Ouagadougou - AFP / 02 novembre 2014 18h57 - Les responsables de l'opposition burkinabè ont rencontré pendant une petite heure dimanche le lieutenant-colonel Isaac Zida, chef désigné par l'armée d'un régime de transition, a constaté un journaliste de l'AFP.


La rencontre a débuté vers 16H40 (locales et GMT) au Conseil économique et social, en plein centre de Ouagadougou, où M. Zida s'est installé, et s'est achevée à 17H30.

Il n'y a eu aucune déclaration à la fin de la rencontre, et aucune information n'a filtré sur le contenu des discussions.


Etaient présents le chef de file de l'opposition Zéphirin Diabré, l'ancien ministre des Affaires étrangères Ablassé Ouedraogo, l'ancien président de l'Assemblée nationale devenu opposant Roch Marc Christian Kaboré, et le leader du parti sankariste Bénéwendé Sankara.


Cette rencontre intervenait après que l'armée a chassé par la force, plus tôt dans l'après-midi, des manifestants qui occupaient la place de la Nation à Ouagadougou, et d'autres qui se trouvaient devant le siège de la radio-télévision nationale. 

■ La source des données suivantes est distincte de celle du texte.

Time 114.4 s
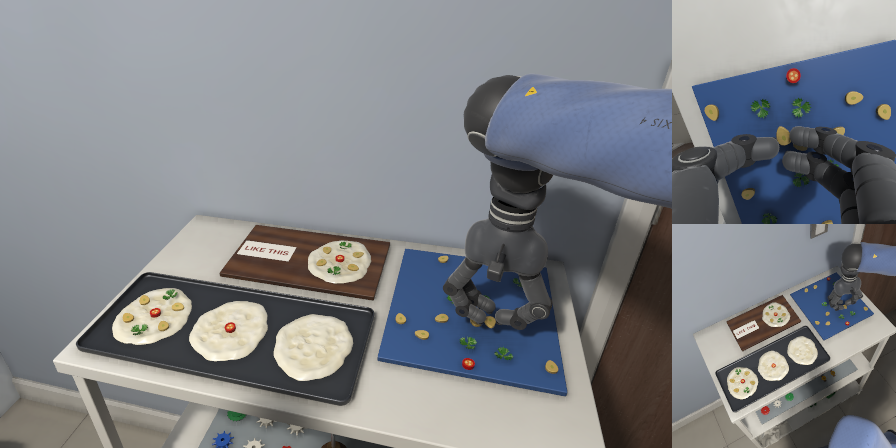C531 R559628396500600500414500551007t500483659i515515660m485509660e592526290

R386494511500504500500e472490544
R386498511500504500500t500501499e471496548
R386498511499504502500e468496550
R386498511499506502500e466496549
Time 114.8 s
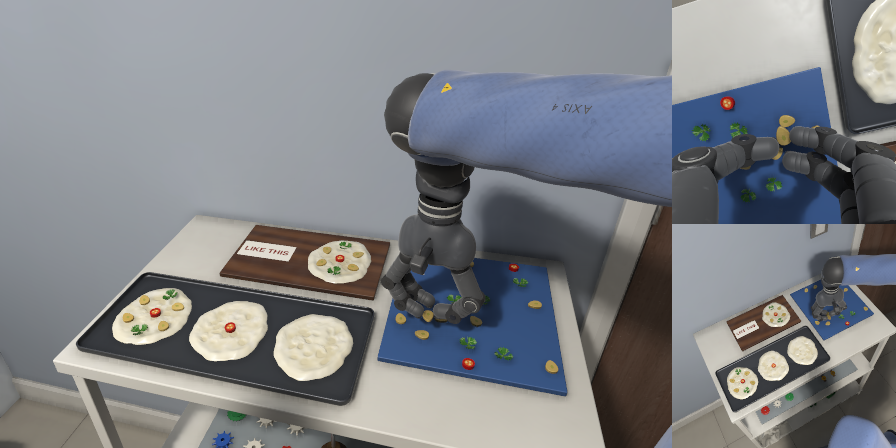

Saran Sérémé, dissidente de l'ex-parti au pouvoir devenue chef d'une petite formation, qui a voulu se déclarer dimanche après-midi à la télévision nouvelle chef de la transition, était présente avant le début de la réunion mais elle est sortie de la salle avant qu'elle ne commence, semble-t-il snobée par les autres participants, a constaté le journaliste de l'AFP. 


La haute hiérarchie de l'armée s'est mise d'accord samedi pour que le numéro 2 de la garde présidentielle, le lieutenant-colonel Isaac Zida, 49 ans, prenne la tête du régime provisoire et succède à 27 ans de règne de Blaise Compaoré, chassé vendredi par une insurrection populaire.


Le nouveau chef militaire a promis un processus démocratique associant toutes les forces vives de ce pays pauvre du Sahel de quelque 17 millions d'habitants, mais il est resté flou sur les modalités de la transition.


Son entourage a indiqué après la réunion que M. Zida rencontrerait le corps diplomatique lundi matin à 10H00 au ministère des Affaires étrangères.


La communauté internationale, notamment les Etats-Unis, a vigoureusement condamné la prise du pouvoir par les militaires, menaçant de sanctions.


La France, ancienne puissance coloniale et plus proche allié du Burkina Faso, ne s'est pas encore officiellement prononcée. 



(©) http://s.romandie.com/news/nbread.php?news=533296 

 

La Cédéao appelle au dialogue au Burkina Faso


Lagos - AFP / 02 novembre 2014 19h14 - L'actuel président de la Communauté économique des Etats de l'Afrique de l'Ouest (Cédéao) a appelé dimanche au dialogue entre toutes les parties impliquées dans la transition politique au Burkina Faso, dont le président Blaise Compaoré a été chassé du pouvoir.


Actuellement à la tête de la Cédéao, le président du Ghana, John Dramani Mahama, a déclaré que la chute de M. Compaoré vendredi, après de violentes manifestations contre son régime, avait ouvert la voie au dialogue et à la paix et que toutes les parties devaient respecter la démocratie et la constitution.


Le dialogue est la seule façon d'arriver à un consensus politique qui mènera à des élections libres, équitables et crédibles, en conformité avec les dispositions constitutionnelles du Burkina Faso, a-t-il estimé dans un communiqué.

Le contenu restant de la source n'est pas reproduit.